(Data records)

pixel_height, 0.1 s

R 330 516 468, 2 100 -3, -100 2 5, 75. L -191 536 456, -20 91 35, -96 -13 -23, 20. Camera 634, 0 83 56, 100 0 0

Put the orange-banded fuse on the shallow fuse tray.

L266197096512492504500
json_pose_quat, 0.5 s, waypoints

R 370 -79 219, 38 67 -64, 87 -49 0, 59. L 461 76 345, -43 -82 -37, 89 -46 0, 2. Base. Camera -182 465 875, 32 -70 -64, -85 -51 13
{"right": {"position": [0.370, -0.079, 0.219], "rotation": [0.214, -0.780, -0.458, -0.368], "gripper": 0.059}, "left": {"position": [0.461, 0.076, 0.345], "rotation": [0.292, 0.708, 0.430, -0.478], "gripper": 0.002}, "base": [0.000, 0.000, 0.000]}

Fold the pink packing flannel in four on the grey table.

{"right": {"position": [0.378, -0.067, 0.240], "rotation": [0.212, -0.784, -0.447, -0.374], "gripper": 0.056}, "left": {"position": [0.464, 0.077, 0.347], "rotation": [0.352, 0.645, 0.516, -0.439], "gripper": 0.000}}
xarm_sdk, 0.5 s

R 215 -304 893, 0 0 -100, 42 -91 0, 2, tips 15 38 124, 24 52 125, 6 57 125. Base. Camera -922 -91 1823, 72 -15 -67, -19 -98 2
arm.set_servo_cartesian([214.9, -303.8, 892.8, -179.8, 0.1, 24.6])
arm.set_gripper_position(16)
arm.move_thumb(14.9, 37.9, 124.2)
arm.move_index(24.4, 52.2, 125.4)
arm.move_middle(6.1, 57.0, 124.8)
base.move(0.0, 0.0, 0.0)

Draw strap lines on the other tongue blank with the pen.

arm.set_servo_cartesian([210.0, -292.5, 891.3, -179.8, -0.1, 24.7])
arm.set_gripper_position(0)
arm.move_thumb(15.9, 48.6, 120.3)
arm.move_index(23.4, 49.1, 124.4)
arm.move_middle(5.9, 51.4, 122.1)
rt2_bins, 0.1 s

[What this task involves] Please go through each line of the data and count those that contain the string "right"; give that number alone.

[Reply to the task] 2